The second line imported just the fields I wanted into the dataframe. In order, they were the date (0), visiting team (3), visiting team league (4), home team (6), home team league (7), visiting team score (9), home team score (10), and game duration in minutes (18).1 If you compare these number to the Retrosheet index, you’ll see that my numbers are one less than the index’s. That’s because pandas starts its numbering at zero instead of one.

With this done, I had a new CSV file called games.csv that was a lot smaller, only 6.1 MB. This file had a header line of

0,3,4,6,7,9,10,18

which isn’t very useful. I opened it in BBEdit and edited that line to be

Date,VTeam,VLeague,HTeam,HLeague,VScore,HScore,Time

To get the statistics I wanted to plot, I opened a new Jupyter console session and ran these commands:

python:
1:  import pandas as pd
2:  from scipy.stats import scoreatpercentile
3:  df = pd.read_csv('games.csv', parse_dates=[0])
4:  df['Year'] = df.Date.dt.year
5:  for y in df.Year.unique():
6:    p25 = scoreatpercentile(df.Time[df.Year==y], 25)
7:    p50 = scoreatpercentile(df.Time[df.Year==y], 50)
8:    p75 = scoreatpercentile(df.Time[df.Year==y], 75)
9:    print(f'{y},{p25:.2f},{p50:.2f},{p75:.2f}')

The dt.year property gets the year from the date. The scoreatpercentile function returns the value in the given list at the given percentile. So the loop in Lines 5–9 goes through each year, determines the 25th, 50th, and 75th percentile values for all the game durations of that year, and prints out the result in this form:

1920,99.00,109.00,120.00
1921,100.00,111.00,125.00
1922,100.00,110.50,124.00
1923,102.00,112.00,125.00
1924,101.00,112.00,125.00
1925,102.00,114.00,127.00
<etc>

I copied the output, saved it to a file called gametimes.csv, and added this header line:

Year,Q1,Median,Q3

This is the data I wanted to plot.

I didn’t trust myself to write the plotting code interactively, so I created this gametime-plot.py file:

python:
 1:  #!/usr/bin/env python3
 2:  
 3:  import pandas as pd
 4:  import matplotlib.pyplot as plt
 5:  
 6:  # Import game time data
 7:  df = pd.read_csv('gametimes.csv')
 8:  
 9:  # Create the plot with a given size in inches
10:  fig, ax = plt.subplots(figsize=(6, 4))
11:  
12:  # Add the interquartile range and the median
13:  plt.fill_between(df.Year, df.Q1, df.Q3, alpha=.25, linewidth=0, color='#0066ff')
14:  ax.plot(df.Year, df.Median, '-', color='black', lw=2)
15:  
16:  # Gridlines and ticks
17:  ax.grid(linewidth=.5, axis='x', which='major', color='#bbbbbb', linestyle='-')
18:  ax.grid(linewidth=.5, axis='y', which='major', color='#bbbbbb', linestyle='-')
19:  ax.tick_params(which='both', width=.5)
20:  
21:  # Title and axis labels
22:  plt.title('Baseball game durations')
23:  plt.xlabel('Year')
24:  plt.ylabel('Minutes per game')
25:  
26:  # Save as PNG
27:  plt.savefig('20230227-Baseball game durations.png', format='png', dpi=200)
28:  

I think this is pretty straightforward. Normally, my plotting scripts include commands for setting the tickmark placement, but in this case matplotlib’s defaults were just fine. The main work is done in Lines 13–14, where the fill_between shades in the interquartile range and plot runs a thick black line along the median.

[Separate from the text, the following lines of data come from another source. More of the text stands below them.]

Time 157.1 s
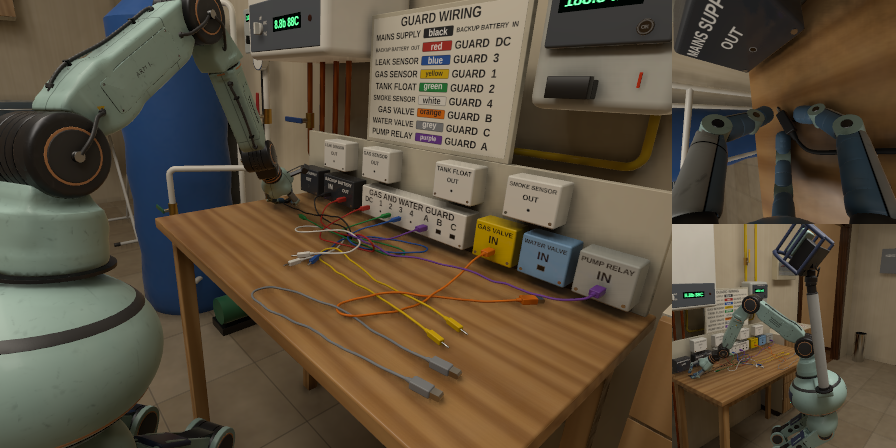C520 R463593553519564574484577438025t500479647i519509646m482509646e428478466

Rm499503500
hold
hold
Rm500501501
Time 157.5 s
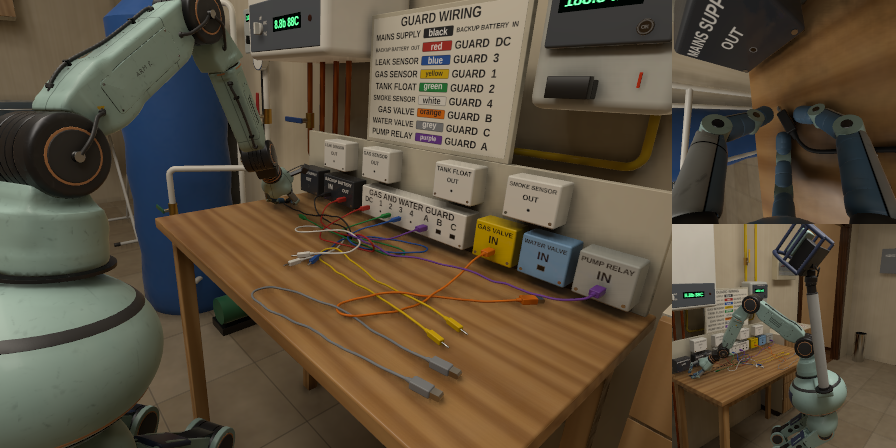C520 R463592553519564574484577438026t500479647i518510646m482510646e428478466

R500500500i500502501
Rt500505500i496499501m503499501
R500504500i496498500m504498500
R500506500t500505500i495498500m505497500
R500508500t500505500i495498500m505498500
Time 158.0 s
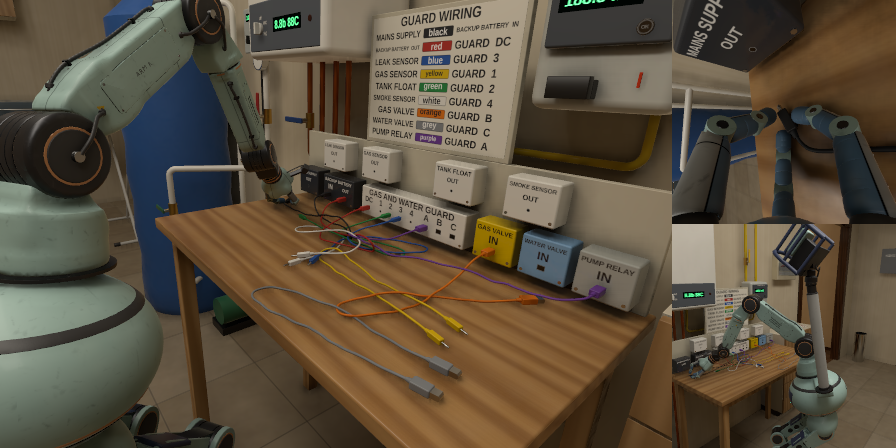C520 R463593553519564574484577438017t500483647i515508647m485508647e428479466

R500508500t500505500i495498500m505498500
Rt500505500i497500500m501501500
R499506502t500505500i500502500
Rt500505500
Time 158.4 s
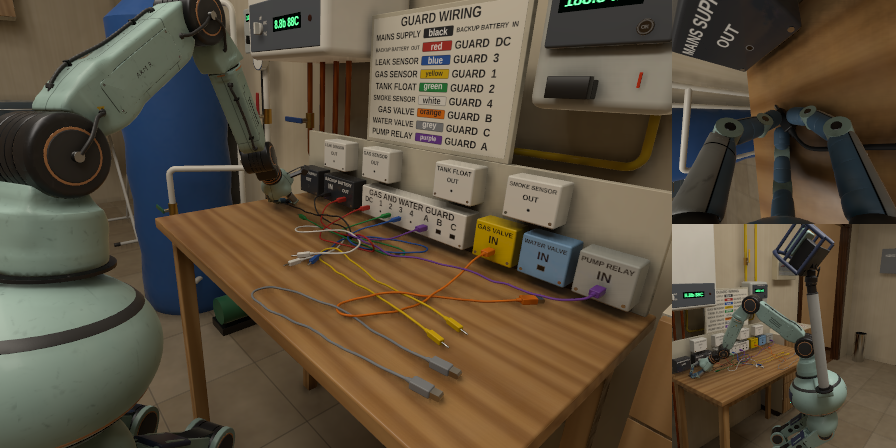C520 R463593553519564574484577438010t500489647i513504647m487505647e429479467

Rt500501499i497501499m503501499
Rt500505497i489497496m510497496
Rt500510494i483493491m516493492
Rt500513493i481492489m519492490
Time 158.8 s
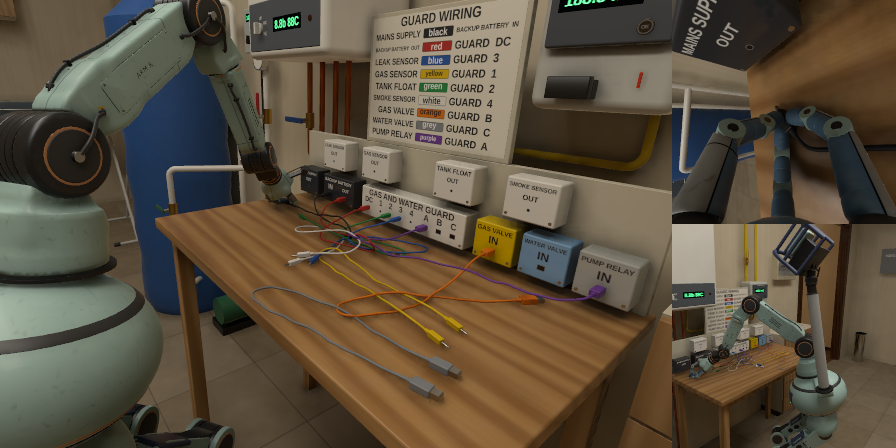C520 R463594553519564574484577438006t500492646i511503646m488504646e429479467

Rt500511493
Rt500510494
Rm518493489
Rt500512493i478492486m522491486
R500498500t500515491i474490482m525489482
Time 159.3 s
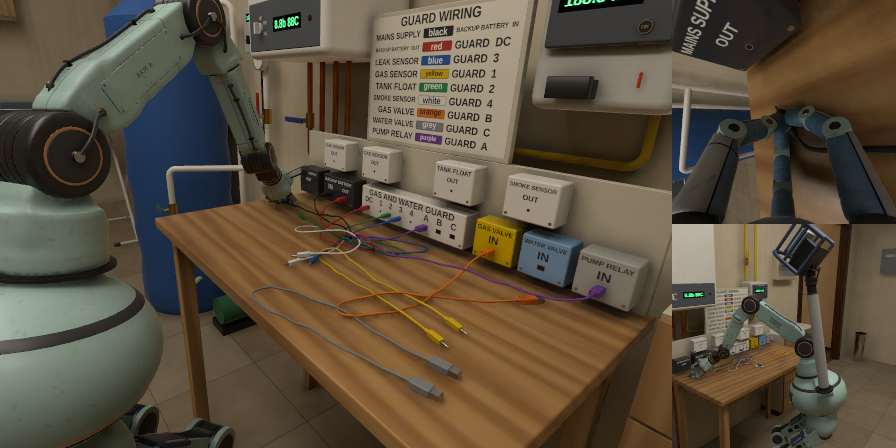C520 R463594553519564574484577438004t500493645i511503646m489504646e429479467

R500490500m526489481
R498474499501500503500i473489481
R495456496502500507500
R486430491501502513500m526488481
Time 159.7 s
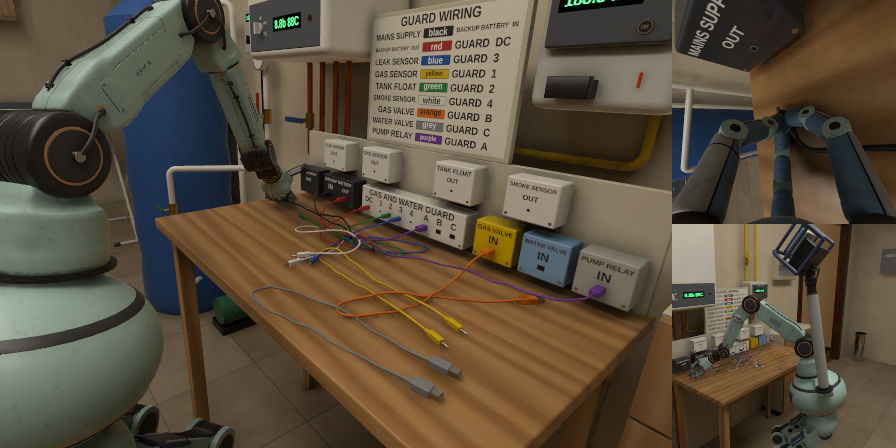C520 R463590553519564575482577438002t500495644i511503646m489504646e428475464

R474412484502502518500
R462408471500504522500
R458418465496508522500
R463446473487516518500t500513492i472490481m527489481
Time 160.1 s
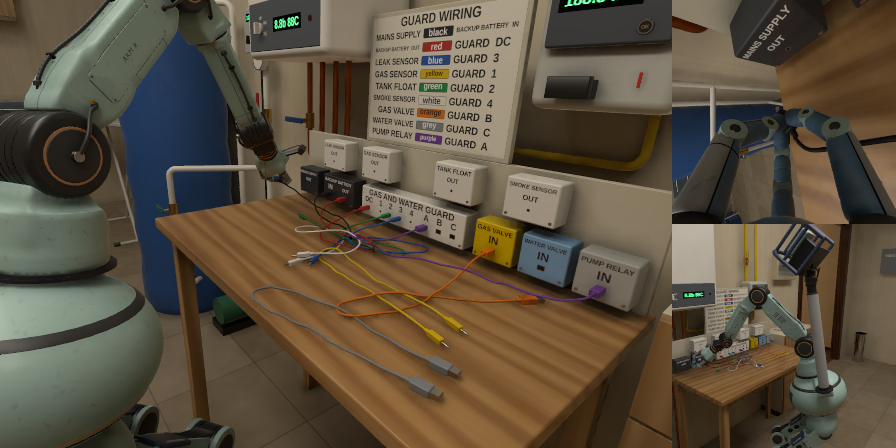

I could’ve combined the code that calculates the percentiles with the code that does the plotting into a single script, but for a one-off like this, I usually prefer to take it one step at a time so I can check the intermediate results. Even if I had combined all the code here into a single script, it would have been simpler and easier to read than what I did back in 2012. That’s all due to pandas.


  1. Most of these fields were unnecessary for what I was plotting, but I kept them in case I wanted to do some other analyses. 


Revisiting baseball game durations

This morning, I learned from Paul Kafasis that major league baseball will be going to a pitch clock, something they tried out in the minor leagues last year. The idea, of course, is to speed up our interminable national pastime.

The story reminded me of a post I wrote about a decade ago in which I plotted the generally upward trend of baseball game durations over about 90 years. I grabbed a new set of data from Retrosheet and made this updated plot:

Baseball game durations

The last decade has not been kind to fans’ tushies. The black line is the median game length, and the blue zone is the interquartile range, which runs from the 25th percentile to the 75th percentile. Games have gotten 10–12 minutes longer in the past 10 years.

Paul quotes a Washington Post article about the how the pitch clock

has reduced the average [minor league] game time from 3 hours 4 minutes in 2021 to 2:36 in 2022

My first thought was How can minor league games possibly last as long as major league games? Isn’t that a violation of the Geneva Convention? But then I remembered that minor league teams put on a lot of non-baseball show between innings. Myron Noodleman (RIP) ate up a lot of time.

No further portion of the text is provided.